Frost & Sullivan also noted that advances in volume-rendering technologies in ultrasound will spur market growth. The market will witness substantial growth due to the widespread acceptance of hand-carried ultrasound by European hospitals, as well as private diagnostic settings.

"Hand-carried and portable ultrasound, coupled with advancements in breast ultrasound, will promote market expansion," said Bhattacharjee. "At the same time, growing demand from private practitioners to promote volume sales together with volume-rendering technology for ultrasound will drive the uptake of new equipment."

However, the market for radiology ultrasound will experience a gradual decline in the coming years owing to high levels of saturation, the report noted. Continuous price erosion, as well as the rising demand for refurbished equipment among private clinicians, will also hamper market growth.

The market will, therefore, be driven by companies that can provide enhanced value-added offerings and cater to the untapped potential in surgical, urology and musculoskeletal ultrasound, Frost & Sullivan said.

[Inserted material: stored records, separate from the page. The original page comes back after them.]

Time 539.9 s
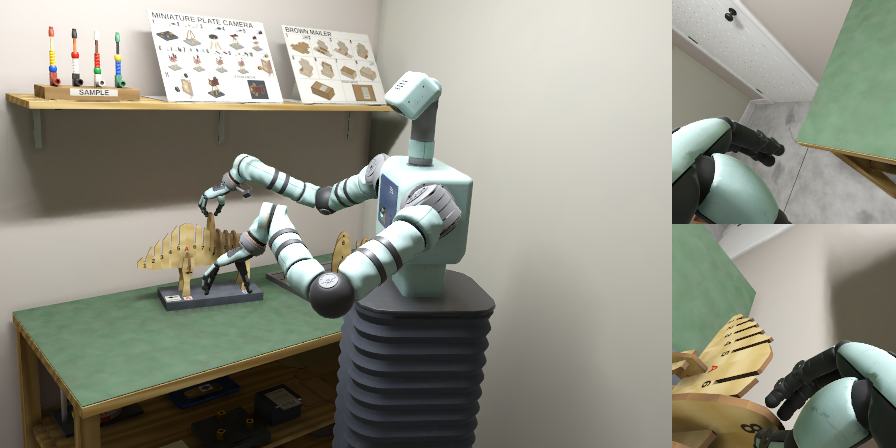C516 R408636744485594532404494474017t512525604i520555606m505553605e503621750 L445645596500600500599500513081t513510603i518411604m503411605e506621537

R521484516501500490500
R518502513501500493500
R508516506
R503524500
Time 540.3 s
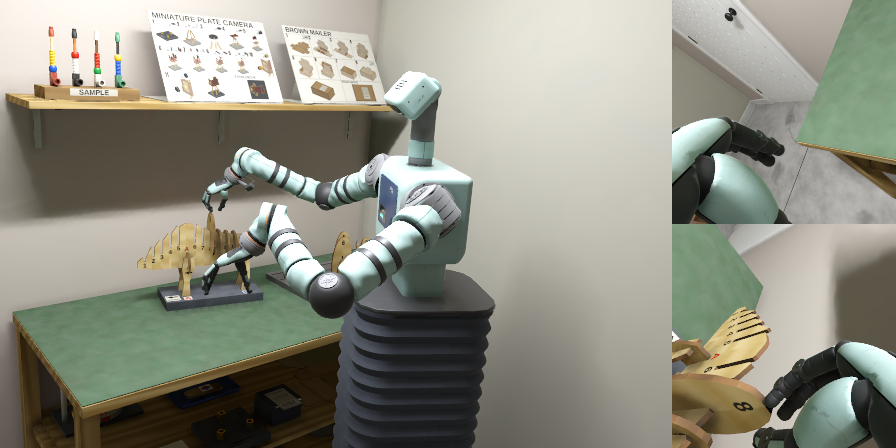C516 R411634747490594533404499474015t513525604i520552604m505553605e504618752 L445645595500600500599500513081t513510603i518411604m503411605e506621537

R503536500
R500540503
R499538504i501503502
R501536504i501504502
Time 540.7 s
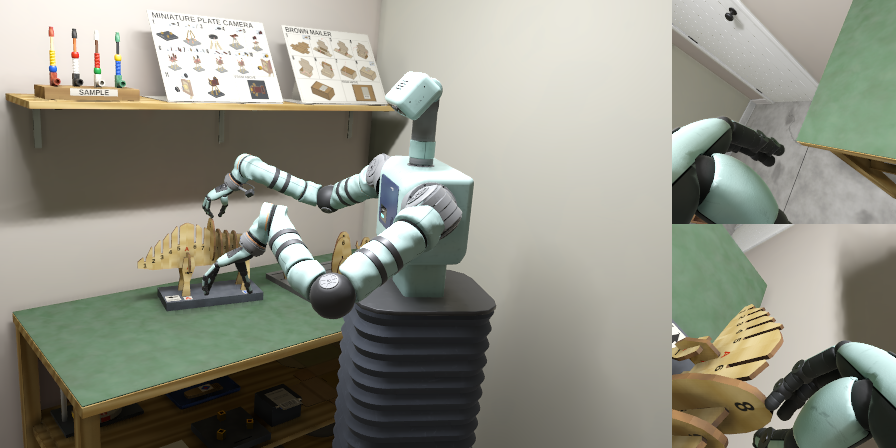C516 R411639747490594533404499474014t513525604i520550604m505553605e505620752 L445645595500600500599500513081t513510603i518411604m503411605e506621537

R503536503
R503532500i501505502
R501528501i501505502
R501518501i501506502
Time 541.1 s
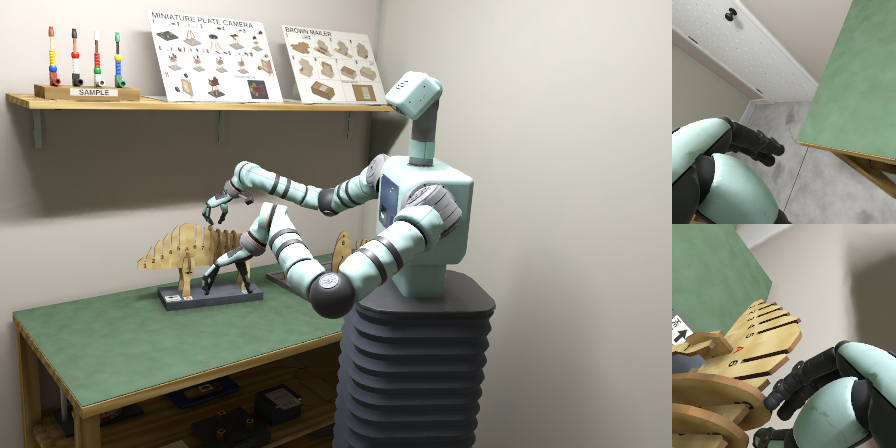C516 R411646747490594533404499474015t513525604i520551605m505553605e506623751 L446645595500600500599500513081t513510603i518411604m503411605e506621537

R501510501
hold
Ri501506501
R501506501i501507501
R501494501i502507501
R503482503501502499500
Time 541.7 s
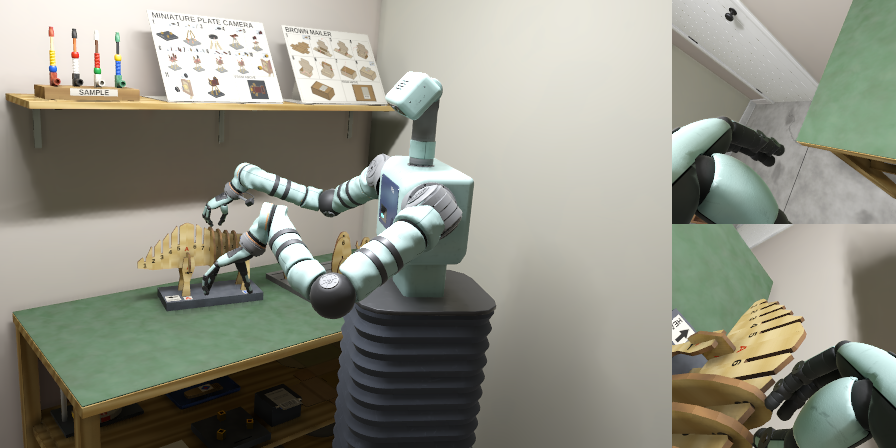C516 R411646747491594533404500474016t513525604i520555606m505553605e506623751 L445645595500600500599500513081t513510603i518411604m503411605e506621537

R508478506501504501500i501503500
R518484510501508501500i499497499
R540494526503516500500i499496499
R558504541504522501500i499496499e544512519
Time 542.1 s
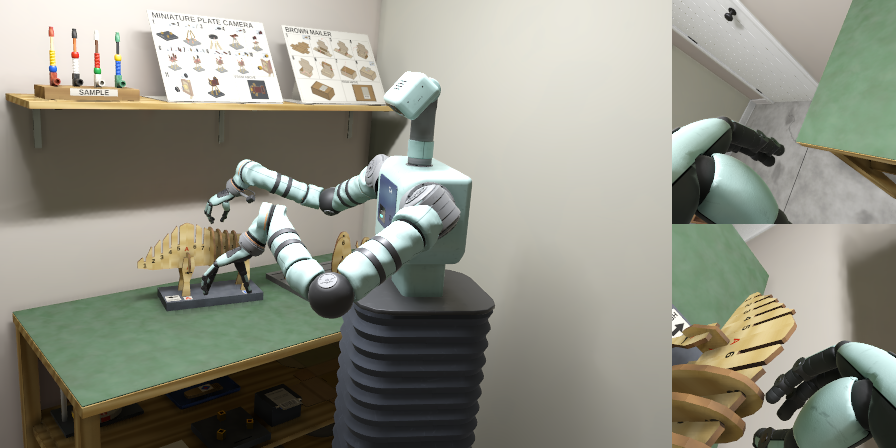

Sustaining competitive pricing alongside advancements in technology, competition from multi-slice CT and low-cost manufacturers that will fuel price erosion will pose major challenges to market expansion, the report said. The lack of complete reimbursement for several ultrasound procedures, coupled with the lack of standardization of 3D and 4D imaging, will also affect adoption rates.

"With the influx of low-cost manufacturers, price sensitivity will continue to be a cause of concern for vendors," Bhattacharjee warned. "The lack of complete reimbursement for several clinical applications of ultrasound may also hamper the market's growth, providing an edge to other imaging modalities such as multislice CT."

Global vendors need to develop improved value-added offerings to counter the threat posed by low-cost manufacturers, according to the report. They should also form lobbies or associations to promote the complete reimbursement for different ultrasound procedures.

Furthermore, the report advised companies to strategize to efficiently cater to the demand for mid-range ultrasound equipment from private clinics.